Tech Internships for High School Students: The Real Programs

Tyler Brooks·14 min read
Best Tech Internships For High School Students

High schoolers can work in tech. Some programs pay $33 an hour. Others cover housing, meals, and travel during research internships.

A few are free to attend but fully funded, with MIT, Stanford, and NASA picking up the tab. Here are all the real ones, sorted by pay and accessibility.

Application season runs November through March. If you are reading this in January, you are in the window for most programs below. Each entry lists pay, eligibility, and deadline so you can figure out your best shots this week.

Ten US programs currently pay high school students for tech work. Three run nationwide. Seven are regional, tied to specific metro areas or school districts. Paid work, real supervisors, defined roles.

Program

Pay

Length

Who qualifies

Deadline

Where

Meta Summer Academy

Paid hourly

6 weeks

HS students, underrepresented groups priority

Late winter

Multiple Meta offices

Microsoft Discovery Program

Paid, full-time

4 weeks

Graduating seniors in Redmond WA or Atlanta GA school zones

Late February

2 metros only

Raytheon Technologies HS Internship

$33/hr for software

Summer

HS students near Raytheon sites

Spring

Multiple Raytheon offices

GM Student Corps

Paid hourly

Summer

HS students in metro-Detroit, Flint, or Pontiac

Spring

Detroit metro only

Navy SEAP

$4,000 stipend

8 weeks

HS students, US citizens

November

Navy research labs nationwide

NSA High School Work Study

Paid part-time

School year + summer

HS juniors near NSA facilities

Rolling

Near NSA sites

Sandia National Labs HS

Paid hourly

Summer

HS students in NM or CA near labs

Spring

Albuquerque or Livermore

CISA Cyber Internships

Paid

Varies

HS through grad, US citizens

Rolling

Government, some remote

GTRI Summer Internship

Paid hourly

5 weeks

Georgia residents, 16+, class of 2026-2028

Mid-January

Atlanta, Cobb, Warner Robins

NIH Summer Internship Program

Stipend

8-10 weeks

HS students, varies by institute

February 18

NIH campuses + remote

Meta Summer Academy

The biggest brand name on the paid list. Meta Summer Academy replaced Facebook Summer Academy after the company rebranded. It is a 6-week paid program, 30 hours a week, running from June 15 to July 24 in 2026.
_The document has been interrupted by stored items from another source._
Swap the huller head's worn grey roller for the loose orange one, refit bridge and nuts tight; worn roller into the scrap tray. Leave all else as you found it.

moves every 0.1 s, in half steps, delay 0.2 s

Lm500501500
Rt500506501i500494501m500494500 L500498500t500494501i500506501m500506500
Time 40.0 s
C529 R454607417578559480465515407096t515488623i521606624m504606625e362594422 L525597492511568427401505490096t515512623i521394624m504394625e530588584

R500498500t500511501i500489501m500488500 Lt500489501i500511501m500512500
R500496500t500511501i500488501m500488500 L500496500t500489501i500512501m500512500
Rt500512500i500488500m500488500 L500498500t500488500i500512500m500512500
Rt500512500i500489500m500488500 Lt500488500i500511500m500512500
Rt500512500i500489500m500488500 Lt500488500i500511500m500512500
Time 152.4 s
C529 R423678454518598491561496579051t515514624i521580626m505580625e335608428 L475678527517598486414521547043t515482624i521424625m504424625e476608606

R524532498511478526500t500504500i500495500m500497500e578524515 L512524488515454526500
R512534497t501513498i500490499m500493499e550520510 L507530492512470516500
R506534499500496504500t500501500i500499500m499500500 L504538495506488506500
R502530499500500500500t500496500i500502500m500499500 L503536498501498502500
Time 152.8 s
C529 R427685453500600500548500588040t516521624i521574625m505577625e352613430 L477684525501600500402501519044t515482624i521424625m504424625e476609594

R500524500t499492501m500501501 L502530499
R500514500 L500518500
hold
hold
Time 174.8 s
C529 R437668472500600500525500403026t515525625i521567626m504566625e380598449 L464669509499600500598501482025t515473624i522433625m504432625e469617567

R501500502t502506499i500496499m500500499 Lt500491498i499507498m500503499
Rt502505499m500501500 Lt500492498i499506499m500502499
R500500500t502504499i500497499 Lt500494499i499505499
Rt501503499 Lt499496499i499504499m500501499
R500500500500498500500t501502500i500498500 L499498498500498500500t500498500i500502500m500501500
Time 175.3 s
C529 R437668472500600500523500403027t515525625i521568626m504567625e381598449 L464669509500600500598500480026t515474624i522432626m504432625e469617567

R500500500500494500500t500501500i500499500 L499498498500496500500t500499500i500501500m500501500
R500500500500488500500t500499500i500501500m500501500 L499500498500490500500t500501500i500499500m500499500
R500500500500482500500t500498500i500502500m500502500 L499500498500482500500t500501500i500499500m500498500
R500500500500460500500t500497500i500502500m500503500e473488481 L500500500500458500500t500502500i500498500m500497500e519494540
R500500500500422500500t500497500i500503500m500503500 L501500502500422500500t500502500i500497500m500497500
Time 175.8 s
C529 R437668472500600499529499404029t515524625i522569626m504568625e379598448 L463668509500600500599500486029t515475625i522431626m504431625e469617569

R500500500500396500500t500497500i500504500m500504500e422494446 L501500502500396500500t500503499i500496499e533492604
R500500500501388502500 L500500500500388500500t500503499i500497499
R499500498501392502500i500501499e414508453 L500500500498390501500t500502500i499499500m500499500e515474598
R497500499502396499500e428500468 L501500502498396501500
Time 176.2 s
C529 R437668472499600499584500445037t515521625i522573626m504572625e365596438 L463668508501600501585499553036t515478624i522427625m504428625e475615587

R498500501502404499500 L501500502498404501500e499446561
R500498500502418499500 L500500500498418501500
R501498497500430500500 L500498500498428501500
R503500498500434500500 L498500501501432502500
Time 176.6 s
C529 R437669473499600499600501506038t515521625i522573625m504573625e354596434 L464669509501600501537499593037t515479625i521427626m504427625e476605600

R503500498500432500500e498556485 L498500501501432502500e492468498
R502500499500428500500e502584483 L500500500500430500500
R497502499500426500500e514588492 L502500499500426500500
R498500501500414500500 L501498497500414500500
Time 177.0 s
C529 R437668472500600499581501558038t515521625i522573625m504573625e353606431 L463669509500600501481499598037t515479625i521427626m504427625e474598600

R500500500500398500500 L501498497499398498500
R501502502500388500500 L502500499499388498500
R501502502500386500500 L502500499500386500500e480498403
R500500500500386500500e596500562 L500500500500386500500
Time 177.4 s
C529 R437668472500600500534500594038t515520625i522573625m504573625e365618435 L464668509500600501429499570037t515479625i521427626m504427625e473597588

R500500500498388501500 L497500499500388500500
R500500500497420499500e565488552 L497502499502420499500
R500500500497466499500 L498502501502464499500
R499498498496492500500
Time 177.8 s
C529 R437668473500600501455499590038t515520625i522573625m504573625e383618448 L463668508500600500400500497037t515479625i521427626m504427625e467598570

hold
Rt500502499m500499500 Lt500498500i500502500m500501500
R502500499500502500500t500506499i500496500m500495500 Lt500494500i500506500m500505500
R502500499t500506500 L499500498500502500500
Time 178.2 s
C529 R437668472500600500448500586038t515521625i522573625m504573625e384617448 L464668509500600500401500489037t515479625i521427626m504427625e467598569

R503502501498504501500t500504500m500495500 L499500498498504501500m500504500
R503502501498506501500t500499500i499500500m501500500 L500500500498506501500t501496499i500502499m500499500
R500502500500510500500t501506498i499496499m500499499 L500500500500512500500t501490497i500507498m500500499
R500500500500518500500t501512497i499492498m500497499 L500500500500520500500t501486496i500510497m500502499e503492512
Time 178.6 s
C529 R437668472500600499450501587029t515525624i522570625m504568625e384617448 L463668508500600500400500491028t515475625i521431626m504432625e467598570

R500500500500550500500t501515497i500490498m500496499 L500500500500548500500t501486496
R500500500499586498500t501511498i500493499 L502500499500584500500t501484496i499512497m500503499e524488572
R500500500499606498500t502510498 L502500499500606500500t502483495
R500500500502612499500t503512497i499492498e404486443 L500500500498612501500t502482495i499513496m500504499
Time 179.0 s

Students work on real projects with Meta engineers and designers. Coding, product work, media technology.

The program targets high schoolers from groups historically underrepresented in tech, which in practice means Black, Latino, Native American, first-generation college, and low-income students get priority in selection.

Deadline: late winter. Check the official Meta Summer Academy page for the current year's application window.

Honest take: Meta is the most accessible FAANG company for paid HS tech work. FAANG means Facebook (now Meta), Apple, Amazon, Netflix, Google.

Of those five, only Meta, Microsoft, and Google run HS-specific paid or free programs. The Meta name on your resume is real. The mentorship is real.

Microsoft Discovery Program

Paid, 4 weeks, Redmond WA or Atlanta GA only. You must live in the specific school districts near either campus. Graduating seniors heading to college in the fall. The work is real engineering and business projects with Microsoft teams.

Geography gates most applicants out. If you qualify, apply. If you do not, do not waste the essay. Full eligibility and application details are in our business internships guide.

Raytheon Technologies High School Internship

Software engineering interns at Raytheon make $33.65 an hour. That is the highest entry on this list by a clear margin. The work is engineering, high-tech manufacturing, and in some cases software development alongside full-time engineers.

Benefits include medical, dental, vision, and paid time off, which is unusual for a high school job. Flexible work schedules available.

Eligibility: HS students near Raytheon office locations. Not all offices run the HS program, so check your local site directly.

Deadline: spring, varies by office.

Honest take: at $33 an hour for a summer, you can make $10,000 to $13,000. That is serious money for a high schooler. If you are anywhere near a Raytheon office (Waltham MA, Tucson AZ, El Segundo CA, McKinney TX, and others), this belongs at the top of your list.

GM Student Corps

GM runs a paid summer internship for high school students in metro-Detroit, Flint, and Pontiac. The program mixes community service, leadership work, and real project exposure inside GM offices. Tech tracks include software development for vehicle systems and data work.

Advertisement

Eligibility: HS students in the three Michigan metro areas listed above. Regional only.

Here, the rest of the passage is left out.